# Routing Deep Dive

## How Feishu Message Routing Works

When a message arrives from Feishu, the Gateway processes it through this chain:

```
Feishu WebSocket → identify source app (appId)
    → match to accountId in channels.feishu.accounts
    → find matching binding in bindings[]
    → route to agentId in agents.list
    → agent processes message
    → response sent back through same Feishu app
```

Every step depends on correct configuration. A break anywhere in the chain means the message is either dropped or misrouted.

## accountId Consistency Check

The single most common misconfiguration. Run this mental (or actual) check for every agent:

```
For agent "content-writer":

1. channels.feishu.accounts has key "writer-bot"?           ✓/✗
2. That account's "agent" field = "content-writer"?          ✓/✗
3. bindings[] has entry with accountId = "writer-bot"?       ✓/✗
4. That binding's agentId = "content-writer"?                ✓/✗
5. agents.list has entry with id = "content-writer"?         ✓/✗
```

All five must be ✓. One ✗ = broken routing for that agent.

Quick validation command:
```bash
# Extract all accountIds from config and check consistency
grep -n "accountId\|\"agent\":" ~/.openclaw/openclaw.json
```

## Binding Rules

### Type Must Be "route"

```json
{"type": "route", "agentId": "...", "match": {"channel": "feishu", "accountId": "..."}}
```

The only valid `type` for Feishu bot routing is `"route"`. Other values (`"delivery"`, `"default"`, etc.) will cause the gateway to fail at startup.
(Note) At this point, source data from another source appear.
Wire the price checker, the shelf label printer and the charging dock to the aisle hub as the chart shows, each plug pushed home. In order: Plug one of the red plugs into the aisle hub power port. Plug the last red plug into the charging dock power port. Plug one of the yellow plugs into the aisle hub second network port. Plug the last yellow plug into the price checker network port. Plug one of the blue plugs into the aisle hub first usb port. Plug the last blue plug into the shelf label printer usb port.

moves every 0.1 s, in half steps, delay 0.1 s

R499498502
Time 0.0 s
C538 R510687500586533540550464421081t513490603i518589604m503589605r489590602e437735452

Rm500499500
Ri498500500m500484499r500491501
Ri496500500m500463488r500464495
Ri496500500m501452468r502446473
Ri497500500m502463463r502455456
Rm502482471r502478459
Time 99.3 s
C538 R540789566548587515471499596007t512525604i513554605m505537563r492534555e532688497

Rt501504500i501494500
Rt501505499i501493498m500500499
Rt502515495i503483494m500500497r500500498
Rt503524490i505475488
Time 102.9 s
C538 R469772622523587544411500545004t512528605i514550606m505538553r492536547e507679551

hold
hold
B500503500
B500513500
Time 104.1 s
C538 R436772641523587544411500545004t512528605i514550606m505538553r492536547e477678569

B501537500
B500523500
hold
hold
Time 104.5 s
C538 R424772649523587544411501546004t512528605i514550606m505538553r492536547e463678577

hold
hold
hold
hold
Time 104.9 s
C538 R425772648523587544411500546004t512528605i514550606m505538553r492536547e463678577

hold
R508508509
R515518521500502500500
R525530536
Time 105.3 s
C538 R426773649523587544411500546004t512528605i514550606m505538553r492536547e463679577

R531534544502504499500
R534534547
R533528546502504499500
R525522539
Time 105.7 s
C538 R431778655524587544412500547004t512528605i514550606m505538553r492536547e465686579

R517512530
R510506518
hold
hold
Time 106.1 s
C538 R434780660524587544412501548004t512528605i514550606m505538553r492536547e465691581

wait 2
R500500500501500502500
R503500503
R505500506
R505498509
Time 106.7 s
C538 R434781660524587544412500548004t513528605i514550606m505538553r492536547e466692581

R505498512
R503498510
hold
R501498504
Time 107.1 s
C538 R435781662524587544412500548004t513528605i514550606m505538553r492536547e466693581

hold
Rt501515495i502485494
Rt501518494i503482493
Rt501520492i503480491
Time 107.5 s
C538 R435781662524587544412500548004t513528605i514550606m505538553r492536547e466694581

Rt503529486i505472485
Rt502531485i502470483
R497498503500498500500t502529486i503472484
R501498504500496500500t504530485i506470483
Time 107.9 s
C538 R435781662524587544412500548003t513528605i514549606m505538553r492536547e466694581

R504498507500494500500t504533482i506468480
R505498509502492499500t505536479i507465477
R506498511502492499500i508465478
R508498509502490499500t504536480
### Default Agent Fallback

If a message arrives from the primary Feishu app (the top-level `appId`/`appSecret` in `channels.feishu`), it routes to whichever agent has `"default": true` in `agents.list`. No explicit binding needed for the default agent.

### Binding Order

When multiple bindings could match the same message, the first match wins. Place more specific bindings before general ones:

```json
{
  "bindings": [
    {"type": "route", "agentId": "writer", "match": {"channel": "feishu", "accountId": "writer-bot"}},
    {"type": "route", "agentId": "coder", "match": {"channel": "feishu", "accountId": "coder-bot"}},
    {"type": "route", "agentId": "main", "match": {"channel": "feishu"}}
  ]
}
```

The last binding catches any unmatched Feishu messages as a fallback.

## Group-Based Isolation

### Why Isolate

When running multiple product lines or projects, announce messages from different agents will all flow back to wherever the orchestrator's conversation is. Without isolation, a content review result and a code review result end up in the same chat thread.

### How to Isolate

Create dedicated Feishu groups per product line:

```
Group: "Content Pipeline"
  Members: orchestrator-bot, writer-bot
  Purpose: All content creation announces land here

Group: "Dev Pipeline"  
  Members: orchestrator-bot, coder-bot
  Purpose: All code-related announces land here
```

When the orchestrator spawns a sub-agent from within a specific group, the announce comes back to that same group.

### Private Chat vs Group Chat

- **Private chat** (DM with bot): Good for ad-hoc requests, cross-project work, memory management
- **Group chat** (bot in group): Good for product-line workflows, team visibility, historical traceability

## Per-Agent Tool Permissions

Each agent's tool access is configured independently. Principle: grant minimum necessary.

```json
{
  "id": "content-writer",
  "tools": {
    "allow": ["read", "write", "edit", "web_search", "feishu_doc"]
  }
}
```

Available Feishu-specific tools:
- `feishu_doc` — Read/write Feishu documents
- `feishu_chat` — Send messages in Feishu chats
- `feishu_wiki` — Access Feishu wiki/knowledge base

Not all agents need all Feishu tools. A code-expert probably doesn't need `feishu_wiki`; an analyst probably doesn't need `feishu_chat`.

## Sub-Agent Announce Routing

When the orchestrator spawns a sub-agent:
1. The sub-agent runs in its own session
2. On completion, it announces results
3. The announce is delivered to the **orchestrator's** chat channel (not the sub-agent's own Feishu bot)

This means: even if the sub-agent has its own Feishu bot, orchestrated work results flow through the orchestrator's conversation. The sub-agent's Feishu bot is only used for direct user interaction.